RFR: 8275202: C2: optimize out more redundant conditions
Emanuel Peter
epeter at openjdk.org
Wed Oct 4 14:29:58 UTC 2023
On Wed, 21 Jun 2023 12:47:26 GMT, Roland Westrelin <roland at openjdk.org> wrote:
> This change adds a new loop opts pass to optimize redundant conditions
> such as the second one in:
>
>
> if (i < 10) {
> if (i < 42) {
>
>
> In the branch of the first if, the type of i can be narrowed down to
> [min_jint, 9] which can then be used to constant fold the second
> condition.
>
> The compiler already keeps track of type[n] for every node in the
> current compilation unit. That's not sufficient to optimize the
> snippet above though because the type of i can only be narrowed in
> some sections of the control flow (that is a subset of all
> controls). The solution is to build a new table that tracks the type
> of n at every control c
>
>
> type'[n, root] = type[n] // initialized from igvn's type table
> type'[n, c] = type[n, idom(c)]
>
>
> This pass iterates over the CFG looking for conditions such as:
>
>
> if (i < 10) {
>
>
> that allows narrowing the type of i and updates the type' table
> accordingly.
>
> At a region r:
>
>
> type'[n, r] = meet(type'[n, r->in(1)], type'[n, r->in(2)]...)
>
>
> For a Phi phi at a region r:
>
>
> type'[phi, r] = meet(type'[phi->in(1), r->in(1)], type'[phi->in(2), r->in(2)]...)
>
>
> Once a type is narrowed, uses are enqueued and their types are
> computed by calling the Value() methods. If a use's type is narrowed,
> it's recorded at c in the type' table. Value() methods retrieve types
> from the type table, not the type' table. To address that issue while
> leaving Value() methods unchanged, before calling Value() at c, the
> type table is updated so:
>
>
> type[n] = type'[n, c]
>
>
> An exception is for Phi::Value which needs to retrieve the type of
> nodes are various controls: there, a new type(Node* n, Node* c)
> method is used.
>
> For most n and c, type'[n, c] is likely the same as type[n], the type
> recorded in the global igvn table (that is there shouldn't be many
> nodes at only a few control for which we can narrow the type down). As
> a consequence, the types'[n, c] table is implemented with:
>
> - At c, narrowed down types are stored in a GrowableArray. Each entry
> records the previous type at idom(c) and the narrowed down type at
> c.
>
> - The GrowableArray of type updates is recorded in a hash table
> indexed by c. If there's no update at c, there's no entry in the
> hash table.
>
> This pass operates in 2 steps:
>
> - it first iterates over the graph looking for conditions that narrow
> the types of some nodes and propagate type updates to uses until a
> fix point.
>
> - it transforms the graph so newly found constant nodes are folded.
>
>
> The new pass is run on every loop opts. There are a couple rea...
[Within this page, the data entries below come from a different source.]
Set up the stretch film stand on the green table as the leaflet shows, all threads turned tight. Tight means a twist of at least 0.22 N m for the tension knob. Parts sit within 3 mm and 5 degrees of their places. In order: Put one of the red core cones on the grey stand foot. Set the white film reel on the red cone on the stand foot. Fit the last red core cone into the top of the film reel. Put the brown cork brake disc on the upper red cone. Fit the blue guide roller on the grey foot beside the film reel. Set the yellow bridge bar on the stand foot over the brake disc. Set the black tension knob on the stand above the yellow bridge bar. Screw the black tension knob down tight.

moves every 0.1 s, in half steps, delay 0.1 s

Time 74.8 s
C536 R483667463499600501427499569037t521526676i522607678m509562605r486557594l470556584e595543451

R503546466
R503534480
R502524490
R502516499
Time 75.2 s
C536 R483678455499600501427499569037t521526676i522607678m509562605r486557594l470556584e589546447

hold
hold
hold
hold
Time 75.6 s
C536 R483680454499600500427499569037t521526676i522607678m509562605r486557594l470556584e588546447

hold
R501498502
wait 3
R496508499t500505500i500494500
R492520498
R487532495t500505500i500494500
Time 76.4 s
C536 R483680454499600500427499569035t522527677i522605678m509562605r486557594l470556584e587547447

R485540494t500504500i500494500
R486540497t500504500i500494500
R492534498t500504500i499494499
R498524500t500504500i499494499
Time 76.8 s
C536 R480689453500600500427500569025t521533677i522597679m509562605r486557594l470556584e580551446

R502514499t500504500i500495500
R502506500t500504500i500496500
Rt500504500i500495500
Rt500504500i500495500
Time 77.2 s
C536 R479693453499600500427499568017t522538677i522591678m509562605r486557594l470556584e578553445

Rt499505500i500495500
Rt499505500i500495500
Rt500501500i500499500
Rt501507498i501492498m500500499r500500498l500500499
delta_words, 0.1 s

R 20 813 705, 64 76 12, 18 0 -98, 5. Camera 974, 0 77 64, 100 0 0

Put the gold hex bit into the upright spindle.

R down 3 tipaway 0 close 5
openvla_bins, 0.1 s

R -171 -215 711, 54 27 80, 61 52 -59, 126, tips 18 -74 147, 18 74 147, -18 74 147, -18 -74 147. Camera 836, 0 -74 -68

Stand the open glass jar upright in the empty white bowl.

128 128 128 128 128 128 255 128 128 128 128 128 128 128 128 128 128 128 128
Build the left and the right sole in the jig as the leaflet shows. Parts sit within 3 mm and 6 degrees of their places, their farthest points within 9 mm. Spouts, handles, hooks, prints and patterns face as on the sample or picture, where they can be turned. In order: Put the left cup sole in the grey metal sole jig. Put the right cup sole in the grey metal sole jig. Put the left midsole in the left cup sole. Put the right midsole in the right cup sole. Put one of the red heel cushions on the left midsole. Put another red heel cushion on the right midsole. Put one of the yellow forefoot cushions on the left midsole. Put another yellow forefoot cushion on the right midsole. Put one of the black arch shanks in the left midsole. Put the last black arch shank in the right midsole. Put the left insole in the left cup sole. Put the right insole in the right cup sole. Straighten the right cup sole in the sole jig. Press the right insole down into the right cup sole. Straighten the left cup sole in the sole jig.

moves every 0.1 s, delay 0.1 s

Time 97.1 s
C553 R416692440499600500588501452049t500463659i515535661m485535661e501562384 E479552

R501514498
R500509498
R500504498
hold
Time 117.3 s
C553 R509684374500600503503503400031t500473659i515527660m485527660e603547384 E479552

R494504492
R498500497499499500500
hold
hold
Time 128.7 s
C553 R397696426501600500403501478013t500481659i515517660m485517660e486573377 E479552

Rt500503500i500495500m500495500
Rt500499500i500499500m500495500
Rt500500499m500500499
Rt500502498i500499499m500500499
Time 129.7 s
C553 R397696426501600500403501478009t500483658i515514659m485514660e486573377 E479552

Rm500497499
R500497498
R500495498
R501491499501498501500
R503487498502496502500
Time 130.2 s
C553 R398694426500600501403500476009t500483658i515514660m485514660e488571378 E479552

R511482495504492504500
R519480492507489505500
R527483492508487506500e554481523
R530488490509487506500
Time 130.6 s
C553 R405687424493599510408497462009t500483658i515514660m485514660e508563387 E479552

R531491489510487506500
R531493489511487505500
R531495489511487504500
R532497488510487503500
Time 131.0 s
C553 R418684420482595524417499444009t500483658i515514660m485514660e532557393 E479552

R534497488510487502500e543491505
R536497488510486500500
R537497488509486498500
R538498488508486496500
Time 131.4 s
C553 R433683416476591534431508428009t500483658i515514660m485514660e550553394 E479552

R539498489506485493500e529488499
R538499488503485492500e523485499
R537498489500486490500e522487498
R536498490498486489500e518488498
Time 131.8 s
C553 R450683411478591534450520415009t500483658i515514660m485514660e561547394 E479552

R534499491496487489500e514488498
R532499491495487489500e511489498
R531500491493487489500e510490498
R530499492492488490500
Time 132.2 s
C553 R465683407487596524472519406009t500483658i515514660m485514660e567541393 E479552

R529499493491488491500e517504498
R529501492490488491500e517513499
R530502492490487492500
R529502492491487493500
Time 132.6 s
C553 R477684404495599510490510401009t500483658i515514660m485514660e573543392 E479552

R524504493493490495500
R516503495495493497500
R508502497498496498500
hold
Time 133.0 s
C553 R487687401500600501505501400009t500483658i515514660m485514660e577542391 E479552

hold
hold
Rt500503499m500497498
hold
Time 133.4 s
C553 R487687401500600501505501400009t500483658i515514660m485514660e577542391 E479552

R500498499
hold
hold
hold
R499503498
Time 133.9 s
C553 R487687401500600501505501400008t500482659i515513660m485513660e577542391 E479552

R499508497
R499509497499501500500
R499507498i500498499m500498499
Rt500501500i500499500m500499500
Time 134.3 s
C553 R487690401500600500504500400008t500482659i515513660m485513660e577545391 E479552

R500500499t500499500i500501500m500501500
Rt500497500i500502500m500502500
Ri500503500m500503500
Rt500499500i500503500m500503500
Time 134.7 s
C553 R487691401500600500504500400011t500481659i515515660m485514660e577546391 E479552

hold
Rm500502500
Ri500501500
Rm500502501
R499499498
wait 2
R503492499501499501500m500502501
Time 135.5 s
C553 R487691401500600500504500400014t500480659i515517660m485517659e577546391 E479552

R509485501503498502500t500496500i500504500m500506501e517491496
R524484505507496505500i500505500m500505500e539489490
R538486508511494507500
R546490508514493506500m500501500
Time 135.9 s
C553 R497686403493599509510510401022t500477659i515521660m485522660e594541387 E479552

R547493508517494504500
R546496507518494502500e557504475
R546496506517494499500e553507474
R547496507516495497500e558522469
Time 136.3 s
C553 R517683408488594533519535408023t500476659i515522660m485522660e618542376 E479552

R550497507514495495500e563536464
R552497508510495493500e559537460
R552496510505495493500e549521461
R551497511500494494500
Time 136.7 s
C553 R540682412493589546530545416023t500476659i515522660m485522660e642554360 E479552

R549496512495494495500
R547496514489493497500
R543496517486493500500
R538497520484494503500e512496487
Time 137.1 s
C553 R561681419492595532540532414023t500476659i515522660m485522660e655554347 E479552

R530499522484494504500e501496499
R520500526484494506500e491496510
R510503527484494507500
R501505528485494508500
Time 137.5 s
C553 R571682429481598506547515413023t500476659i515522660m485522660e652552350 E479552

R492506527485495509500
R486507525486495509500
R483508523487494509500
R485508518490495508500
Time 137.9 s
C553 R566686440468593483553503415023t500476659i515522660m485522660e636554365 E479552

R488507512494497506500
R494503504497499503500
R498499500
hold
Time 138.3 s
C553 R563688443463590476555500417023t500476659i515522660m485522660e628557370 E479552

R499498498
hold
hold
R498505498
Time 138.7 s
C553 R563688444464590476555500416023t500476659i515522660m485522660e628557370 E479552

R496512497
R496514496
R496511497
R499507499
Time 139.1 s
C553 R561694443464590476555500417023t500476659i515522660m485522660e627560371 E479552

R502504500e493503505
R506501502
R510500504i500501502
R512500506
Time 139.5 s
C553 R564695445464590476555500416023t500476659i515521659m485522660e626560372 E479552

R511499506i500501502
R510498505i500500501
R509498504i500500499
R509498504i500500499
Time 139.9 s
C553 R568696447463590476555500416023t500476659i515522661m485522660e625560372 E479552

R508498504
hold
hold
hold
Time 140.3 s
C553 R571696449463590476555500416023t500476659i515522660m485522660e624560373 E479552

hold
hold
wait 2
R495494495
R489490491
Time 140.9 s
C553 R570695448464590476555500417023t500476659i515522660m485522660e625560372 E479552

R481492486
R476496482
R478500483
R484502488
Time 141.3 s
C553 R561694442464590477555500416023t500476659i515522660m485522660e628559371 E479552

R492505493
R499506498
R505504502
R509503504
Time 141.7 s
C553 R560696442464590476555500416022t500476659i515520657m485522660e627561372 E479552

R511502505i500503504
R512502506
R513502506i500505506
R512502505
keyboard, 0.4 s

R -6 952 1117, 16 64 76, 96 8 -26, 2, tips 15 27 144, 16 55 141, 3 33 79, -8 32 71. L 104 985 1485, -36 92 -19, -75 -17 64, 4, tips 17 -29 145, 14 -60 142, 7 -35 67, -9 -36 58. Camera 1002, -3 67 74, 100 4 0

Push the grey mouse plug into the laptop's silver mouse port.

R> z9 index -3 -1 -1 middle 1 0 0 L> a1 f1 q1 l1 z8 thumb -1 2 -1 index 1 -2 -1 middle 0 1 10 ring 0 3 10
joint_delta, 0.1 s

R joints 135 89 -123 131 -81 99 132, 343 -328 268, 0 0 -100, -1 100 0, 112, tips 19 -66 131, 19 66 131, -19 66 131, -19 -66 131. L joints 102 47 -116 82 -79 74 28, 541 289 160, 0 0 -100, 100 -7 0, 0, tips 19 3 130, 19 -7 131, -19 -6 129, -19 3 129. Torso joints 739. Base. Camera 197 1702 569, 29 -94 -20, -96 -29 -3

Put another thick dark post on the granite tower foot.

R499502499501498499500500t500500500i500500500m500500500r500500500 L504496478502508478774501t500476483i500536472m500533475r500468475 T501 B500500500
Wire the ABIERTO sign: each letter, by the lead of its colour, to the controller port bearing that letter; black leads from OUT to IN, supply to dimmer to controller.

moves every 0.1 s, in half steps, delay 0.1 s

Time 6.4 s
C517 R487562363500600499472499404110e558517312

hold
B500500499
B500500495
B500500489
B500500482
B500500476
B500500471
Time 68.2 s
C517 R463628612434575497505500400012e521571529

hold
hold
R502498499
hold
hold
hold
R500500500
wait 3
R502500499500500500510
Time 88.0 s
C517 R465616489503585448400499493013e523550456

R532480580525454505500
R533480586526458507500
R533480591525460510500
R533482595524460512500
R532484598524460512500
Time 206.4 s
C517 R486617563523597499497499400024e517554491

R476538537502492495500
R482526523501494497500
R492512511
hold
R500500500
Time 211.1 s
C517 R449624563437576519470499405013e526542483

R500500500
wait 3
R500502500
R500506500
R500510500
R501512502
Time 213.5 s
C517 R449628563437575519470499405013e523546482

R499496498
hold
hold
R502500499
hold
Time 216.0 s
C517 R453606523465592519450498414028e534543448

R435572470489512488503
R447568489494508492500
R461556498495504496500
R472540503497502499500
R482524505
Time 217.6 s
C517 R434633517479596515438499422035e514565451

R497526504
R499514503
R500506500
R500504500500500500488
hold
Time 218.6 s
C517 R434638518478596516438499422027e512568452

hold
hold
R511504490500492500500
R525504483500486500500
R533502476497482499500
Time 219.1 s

@rwestrel this looks like an awesome idea.
I gave the code a quick glance, and have a few questions:
**How powerful is this?**
Can we make inferences from `expr(i) > 0` about `i` itself? I guess not really, that would require us to propagate type information "upward" through `expr` to `i`.
Assume we have`expr1(i) > 0` and `expr2(i) < 0`:
- And let's assume that together this implied that `i` was a constant at c. Your algorithm would not detect this, right?
- Alternatively, let's assume this meant that `i` was TOP at c. We would not directly detect this, but we would somehow detect that one of the two expressions is not TOP at c, and therefore we could collapse c? This is very powerful for dead code elimination.
**How expensive is this?**
Worst case, you cannot get around having a basically quadratic runtime and memory requirement, right? So basically `O(C * D)`, where C is number of control nodes, and D is number of data nodes.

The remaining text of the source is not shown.